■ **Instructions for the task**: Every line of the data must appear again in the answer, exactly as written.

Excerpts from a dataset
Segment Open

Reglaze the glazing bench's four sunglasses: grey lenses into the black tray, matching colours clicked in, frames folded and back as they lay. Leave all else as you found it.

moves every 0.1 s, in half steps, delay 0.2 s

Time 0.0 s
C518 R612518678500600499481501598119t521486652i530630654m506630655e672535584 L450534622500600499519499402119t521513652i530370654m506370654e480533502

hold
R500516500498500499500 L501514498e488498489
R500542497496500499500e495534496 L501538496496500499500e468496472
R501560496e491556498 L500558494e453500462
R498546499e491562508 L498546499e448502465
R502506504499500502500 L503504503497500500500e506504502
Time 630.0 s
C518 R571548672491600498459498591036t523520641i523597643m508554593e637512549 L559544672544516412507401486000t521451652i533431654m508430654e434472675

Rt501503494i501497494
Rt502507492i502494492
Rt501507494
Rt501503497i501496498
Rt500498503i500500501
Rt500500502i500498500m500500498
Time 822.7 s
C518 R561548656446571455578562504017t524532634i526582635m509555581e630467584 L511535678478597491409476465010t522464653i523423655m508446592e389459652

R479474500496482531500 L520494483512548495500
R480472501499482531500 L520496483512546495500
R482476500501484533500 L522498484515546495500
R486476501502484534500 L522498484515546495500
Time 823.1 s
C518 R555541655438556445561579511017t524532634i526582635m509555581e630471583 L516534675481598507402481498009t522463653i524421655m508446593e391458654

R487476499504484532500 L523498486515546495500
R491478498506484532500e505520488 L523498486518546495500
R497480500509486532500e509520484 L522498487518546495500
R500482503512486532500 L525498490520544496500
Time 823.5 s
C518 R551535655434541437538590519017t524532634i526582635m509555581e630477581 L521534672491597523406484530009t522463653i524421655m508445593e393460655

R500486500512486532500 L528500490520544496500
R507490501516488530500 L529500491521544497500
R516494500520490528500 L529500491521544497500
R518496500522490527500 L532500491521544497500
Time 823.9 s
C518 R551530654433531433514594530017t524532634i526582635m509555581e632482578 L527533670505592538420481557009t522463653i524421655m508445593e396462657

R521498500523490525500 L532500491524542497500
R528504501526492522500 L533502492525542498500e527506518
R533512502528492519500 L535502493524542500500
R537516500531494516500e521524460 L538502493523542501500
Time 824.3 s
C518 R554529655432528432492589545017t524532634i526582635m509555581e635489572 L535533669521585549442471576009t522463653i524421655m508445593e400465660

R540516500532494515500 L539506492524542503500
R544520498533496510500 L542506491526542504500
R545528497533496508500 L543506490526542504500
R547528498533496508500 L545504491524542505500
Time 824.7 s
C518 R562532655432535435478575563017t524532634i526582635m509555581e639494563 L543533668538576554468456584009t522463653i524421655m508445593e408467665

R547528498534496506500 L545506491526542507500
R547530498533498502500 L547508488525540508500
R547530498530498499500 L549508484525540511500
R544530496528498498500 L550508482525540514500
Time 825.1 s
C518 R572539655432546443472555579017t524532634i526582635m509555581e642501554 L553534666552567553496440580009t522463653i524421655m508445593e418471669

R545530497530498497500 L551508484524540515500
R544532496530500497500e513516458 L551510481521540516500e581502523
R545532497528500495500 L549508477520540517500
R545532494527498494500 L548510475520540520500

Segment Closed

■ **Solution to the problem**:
Reglaze the glazing bench's four sunglasses: grey lenses into the black tray, matching colours clicked in, frames folded and back as they lay. Leave all else as you found it.

moves every 0.1 s, in half steps, delay 0.2 s

Time 0.0 s
C518 R612518678500600499481501598119t521486652i530630654m506630655e672535584 L450534622500600499519499402119t521513652i530370654m506370654e480533502

hold
R500516500498500499500 L501514498e488498489
R500542497496500499500e495534496 L501538496496500499500e468496472
R501560496e491556498 L500558494e453500462
R498546499e491562508 L498546499e448502465
R502506504499500502500 L503504503497500500500e506504502
Time 630.0 s
C518 R571548672491600498459498591036t523520641i523597643m508554593e637512549 L559544672544516412507401486000t521451652i533431654m508430654e434472675

Rt501503494i501497494
Rt502507492i502494492
Rt501507494
Rt501503497i501496498
Rt500498503i500500501
Rt500500502i500498500m500500498
Time 822.7 s
C518 R561548656446571455578562504017t524532634i526582635m509555581e630467584 L511535678478597491409476465010t522464653i523423655m508446592e389459652

R479474500496482531500 L520494483512548495500
R480472501499482531500 L520496483512546495500
R482476500501484533500 L522498484515546495500
R486476501502484534500 L522498484515546495500
Time 823.1 s
C518 R555541655438556445561579511017t524532634i526582635m509555581e630471583 L516534675481598507402481498009t522463653i524421655m508446593e391458654

R487476499504484532500 L523498486515546495500
R491478498506484532500e505520488 L523498486518546495500
R497480500509486532500e509520484 L522498487518546495500
R500482503512486532500 L525498490520544496500
Time 823.5 s
C518 R551535655434541437538590519017t524532634i526582635m509555581e630477581 L521534672491597523406484530009t522463653i524421655m508445593e393460655

R500486500512486532500 L528500490520544496500
R507490501516488530500 L529500491521544497500
R516494500520490528500 L529500491521544497500
R518496500522490527500 L532500491521544497500
Time 823.9 s
C518 R551530654433531433514594530017t524532634i526582635m509555581e632482578 L527533670505592538420481557009t522463653i524421655m508445593e396462657

R521498500523490525500 L532500491524542497500
R528504501526492522500 L533502492525542498500e527506518
R533512502528492519500 L535502493524542500500
R537516500531494516500e521524460 L538502493523542501500
Time 824.3 s
C518 R554529655432528432492589545017t524532634i526582635m509555581e635489572 L535533669521585549442471576009t522463653i524421655m508445593e400465660

R540516500532494515500 L539506492524542503500
R544520498533496510500 L542506491526542504500
R545528497533496508500 L543506490526542504500
R547528498533496508500 L545504491524542505500
Time 824.7 s
C518 R562532655432535435478575563017t524532634i526582635m509555581e639494563 L543533668538576554468456584009t522463653i524421655m508445593e408467665

R547528498534496506500 L545506491526542507500
R547530498533498502500 L547508488525540508500
R547530498530498499500 L549508484525540511500
R544530496528498498500 L550508482525540514500
Time 825.1 s
C518 R572539655432546443472555579017t524532634i526582635m509555581e642501554 L553534666552567553496440580009t522463653i524421655m508445593e418471669

R545530497530498497500 L551508484524540515500
R544532496530500497500e513516458 L551510481521540516500e581502523
R545532497528500495500 L549508477520540517500
R545532494527498494500 L548510475520540520500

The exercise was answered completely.